There is something I don’t understand in YOLO.
What if the car image was presnt in multiple grid cells like so?
How can we assign the image to any specific cell and how do we create the car’s bounding box?

The way that is handled is that the object will be assigned to the cell that contains the centroid of the object. The bounding boxes are created by the algorithm based on the training, just as the ability to figure out which cell to assign the object to or even to recognize an object in the first place is also learned through training. I totally agree that it seems like magic, but it works. Of course training YOLO is a very big deal, requiring a lot of labelled data and a lot of compute. It’s been a while since I watched those lectures, but I’m pretty sure Prof Ng covered everything I just said in the lectures. If you have more doubts, it might be worth “holding that thought” until you’ve watched all the lectures on Object Detection.
Here’s my version:
First, it’s important to distinguish whether we are talking about during establishing the training data, or at the end of a forward pass of the YOLO network.
If the former, the correct grid cell for the centroid of the object is easily determined mathematically since the label must provide ground truth bounding box coordinates and we know the image dimensions and the grid size. In the attached image, one would be at i=0, j=2 and one would be at i=3, j=1. As @paulinpaloalto mentions, these ground truth values then drive learning during training iterations as the network attempts to reproduce those outputs. In other words, you create a y of the same shape as the network output you need, assign it values known from the ground truth labels, and use a cost function that minimizes y - \hat{y}
Notice, however, that there is no assignment of grid cell locations (nor any other output like bounding box shape or object class) at the end of a forward pass of the network - the predicted outputs \hat{y}. Rather, the network just outputs what it outputs. In this example, it would be 20 sets of predictions since it is a 5x4 grid (ignores anchor boxes since they aren’t depicted here). Hopefully the training has gone well and 18 of the predictions are empty or at least very low confidence, and two will be non-empty and high confidence. Those two will be the network output locations corresponding to the two grid cells that were non-empty in the training data, i=0, j=2 and i=3, j=1.
Training and predicting the anchor box, bounding box shape, object confidence and object class values all work exactly the same way, which is part of the elegance of the YOLO idea. Hope this helps.
Thank you @paulinpaloalto and @ai_curious for both of your answers. Much clearer now!
I have seen Andrew’s lectures many times over and over and still struggling to understand all the details about YOLO mostly regarding what happens when an object spans more than one grid cell. The only answer I find repeatedly given this question is the canned lines “only one grid cell is responsible for predicting the object” or “object is assigned to only one grid cell” without giving any detail as to how this is actually accomplished. e.g. in regards to the original question and the above picture how @ai_curious can claim that “Hopefully the training has gone well and 18 of the predictions are empty or at least very low confidence, and two will be non-empty and high confidence.” …. where as looking at the above picture it is clear that more than one grid cell will predict the cars with high probability… so when are forcing the YOLO to stop predicting the object in cells to it was not “assigned” aren’t we training to ignore major parts of object that fall in non-assigned grid cells and just use the part that falls in “assigned” grid cell? Wouldn’t that confuse the network and ultimately degrade its prediction ability???
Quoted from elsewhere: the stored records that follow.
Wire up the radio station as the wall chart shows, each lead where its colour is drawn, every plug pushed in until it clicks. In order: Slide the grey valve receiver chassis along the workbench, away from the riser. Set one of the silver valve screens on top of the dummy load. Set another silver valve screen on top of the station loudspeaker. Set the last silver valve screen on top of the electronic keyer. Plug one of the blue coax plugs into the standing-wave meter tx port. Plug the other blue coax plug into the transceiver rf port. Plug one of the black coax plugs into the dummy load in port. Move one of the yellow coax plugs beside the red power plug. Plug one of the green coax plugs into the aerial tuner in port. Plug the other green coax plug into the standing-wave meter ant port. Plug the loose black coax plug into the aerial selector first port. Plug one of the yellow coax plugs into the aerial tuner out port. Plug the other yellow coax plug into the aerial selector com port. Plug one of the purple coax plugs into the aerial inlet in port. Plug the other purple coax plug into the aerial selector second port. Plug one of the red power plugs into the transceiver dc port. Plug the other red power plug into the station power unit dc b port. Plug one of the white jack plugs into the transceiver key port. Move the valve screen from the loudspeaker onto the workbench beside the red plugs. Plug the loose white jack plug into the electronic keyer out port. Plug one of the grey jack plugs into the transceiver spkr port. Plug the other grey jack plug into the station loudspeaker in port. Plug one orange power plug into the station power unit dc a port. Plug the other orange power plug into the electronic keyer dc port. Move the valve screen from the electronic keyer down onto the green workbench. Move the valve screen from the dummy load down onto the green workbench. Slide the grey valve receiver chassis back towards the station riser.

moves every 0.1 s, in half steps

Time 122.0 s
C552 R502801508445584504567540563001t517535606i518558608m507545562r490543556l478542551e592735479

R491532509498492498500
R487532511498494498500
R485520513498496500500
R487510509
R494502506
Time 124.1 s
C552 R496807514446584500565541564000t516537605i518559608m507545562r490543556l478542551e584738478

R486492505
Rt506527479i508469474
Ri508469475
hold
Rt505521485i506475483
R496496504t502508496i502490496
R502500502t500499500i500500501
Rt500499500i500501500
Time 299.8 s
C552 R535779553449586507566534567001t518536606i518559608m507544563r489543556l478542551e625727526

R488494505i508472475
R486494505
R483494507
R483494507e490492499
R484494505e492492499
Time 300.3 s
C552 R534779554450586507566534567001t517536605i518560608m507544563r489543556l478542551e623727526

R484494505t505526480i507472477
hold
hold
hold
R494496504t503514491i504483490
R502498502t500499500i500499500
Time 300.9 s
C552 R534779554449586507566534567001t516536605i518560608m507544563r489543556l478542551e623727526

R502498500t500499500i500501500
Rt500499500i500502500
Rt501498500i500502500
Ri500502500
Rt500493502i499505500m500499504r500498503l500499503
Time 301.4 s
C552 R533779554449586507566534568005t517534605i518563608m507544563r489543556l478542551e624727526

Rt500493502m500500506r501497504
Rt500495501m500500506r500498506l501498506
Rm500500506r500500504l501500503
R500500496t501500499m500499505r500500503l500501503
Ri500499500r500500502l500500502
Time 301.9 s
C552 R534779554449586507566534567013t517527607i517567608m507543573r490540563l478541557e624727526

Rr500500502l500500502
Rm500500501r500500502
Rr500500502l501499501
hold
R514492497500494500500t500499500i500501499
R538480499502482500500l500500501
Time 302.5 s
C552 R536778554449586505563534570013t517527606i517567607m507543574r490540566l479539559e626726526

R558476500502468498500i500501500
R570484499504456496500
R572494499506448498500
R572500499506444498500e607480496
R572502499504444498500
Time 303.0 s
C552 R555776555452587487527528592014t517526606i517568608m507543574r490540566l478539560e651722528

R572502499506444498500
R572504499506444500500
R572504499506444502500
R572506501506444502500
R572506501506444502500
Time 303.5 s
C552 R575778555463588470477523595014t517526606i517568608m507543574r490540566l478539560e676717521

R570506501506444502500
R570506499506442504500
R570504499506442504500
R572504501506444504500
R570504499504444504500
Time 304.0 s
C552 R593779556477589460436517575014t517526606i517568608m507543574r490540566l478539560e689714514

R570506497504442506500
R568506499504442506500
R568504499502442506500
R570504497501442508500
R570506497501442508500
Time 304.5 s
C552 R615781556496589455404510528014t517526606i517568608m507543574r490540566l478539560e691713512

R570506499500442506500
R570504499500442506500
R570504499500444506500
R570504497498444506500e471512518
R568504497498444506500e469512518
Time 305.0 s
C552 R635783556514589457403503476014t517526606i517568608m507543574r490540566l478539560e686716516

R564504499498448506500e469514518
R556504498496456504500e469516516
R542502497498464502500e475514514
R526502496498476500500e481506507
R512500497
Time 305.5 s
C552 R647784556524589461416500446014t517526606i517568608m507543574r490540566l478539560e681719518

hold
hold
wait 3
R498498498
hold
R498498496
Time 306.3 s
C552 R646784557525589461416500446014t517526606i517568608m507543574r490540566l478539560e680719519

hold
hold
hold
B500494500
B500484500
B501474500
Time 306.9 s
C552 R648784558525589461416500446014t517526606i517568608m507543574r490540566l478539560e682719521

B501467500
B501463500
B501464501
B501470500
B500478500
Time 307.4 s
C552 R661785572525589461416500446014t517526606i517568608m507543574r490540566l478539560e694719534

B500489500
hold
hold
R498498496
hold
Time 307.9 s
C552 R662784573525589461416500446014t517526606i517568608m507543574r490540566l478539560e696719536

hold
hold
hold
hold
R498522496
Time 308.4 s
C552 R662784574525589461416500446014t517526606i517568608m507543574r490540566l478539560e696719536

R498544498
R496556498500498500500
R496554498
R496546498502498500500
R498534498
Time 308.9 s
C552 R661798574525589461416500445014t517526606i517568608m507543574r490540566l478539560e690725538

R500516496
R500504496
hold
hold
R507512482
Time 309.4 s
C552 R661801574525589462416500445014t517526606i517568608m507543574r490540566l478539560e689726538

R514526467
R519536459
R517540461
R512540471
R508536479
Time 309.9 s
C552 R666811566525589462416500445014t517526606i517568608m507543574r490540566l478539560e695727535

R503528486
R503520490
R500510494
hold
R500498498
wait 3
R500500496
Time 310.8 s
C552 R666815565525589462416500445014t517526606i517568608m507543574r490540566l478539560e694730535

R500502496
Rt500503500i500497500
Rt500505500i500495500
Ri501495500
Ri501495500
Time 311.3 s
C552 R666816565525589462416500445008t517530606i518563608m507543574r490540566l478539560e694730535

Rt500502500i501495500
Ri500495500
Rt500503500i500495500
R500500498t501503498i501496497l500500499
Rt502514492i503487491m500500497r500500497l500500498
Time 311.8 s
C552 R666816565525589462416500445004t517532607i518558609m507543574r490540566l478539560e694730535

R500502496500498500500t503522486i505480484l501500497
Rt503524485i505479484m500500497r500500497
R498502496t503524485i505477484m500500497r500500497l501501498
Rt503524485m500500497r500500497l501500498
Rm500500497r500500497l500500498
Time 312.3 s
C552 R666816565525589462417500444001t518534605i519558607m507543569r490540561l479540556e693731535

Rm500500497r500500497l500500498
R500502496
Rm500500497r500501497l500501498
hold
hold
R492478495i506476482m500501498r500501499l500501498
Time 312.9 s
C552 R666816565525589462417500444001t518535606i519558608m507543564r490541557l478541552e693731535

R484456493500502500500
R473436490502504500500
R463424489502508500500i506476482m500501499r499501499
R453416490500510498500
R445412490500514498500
This thread has been cold for three years.
Maybe start a new one.
In the example above there will be 2 grid cells with non-empty training data and 18 with empty. The grid cells with object centers contained within them have a ground truth bounding box that includes a perimeter around the entire object, not just those parts of the object within the grid cell that contains its center. The grid cells that don’t contain an object’s center will have no information about any objects. During training, incorrect grid cell center and bounding box shape predictions are penalized by the cost function. If training is successful, the network learns to predict objects in the locations and grid cells where they actually are, and to predict nothing in locations where they are not. Sometimes the training goes well but at prediction time mistakes are made. Non-max suppression attempts to filter out, or suppress, lower confidence, ie non-max, false positives.
Does this help?
The mechanism is described above and elsewhere in related threads.
the correct grid cell for the centroid of the object is easily determined mathematically since the label must provide ground truth bounding box coordinates and we know the image dimensions and the grid size. In the attached image, one would be at i=0, j=2 and one would be at i=3, j=1
Assignment of the object center ( as well as the ground truth bounding box shape ) during creation of the training data turns out to be one of the simplest tasks of the YOLO algorithm.
Also mentioned above, during runtime, objects are not assigned to grid cells. The network just takes its input and outputs whatever it predicts.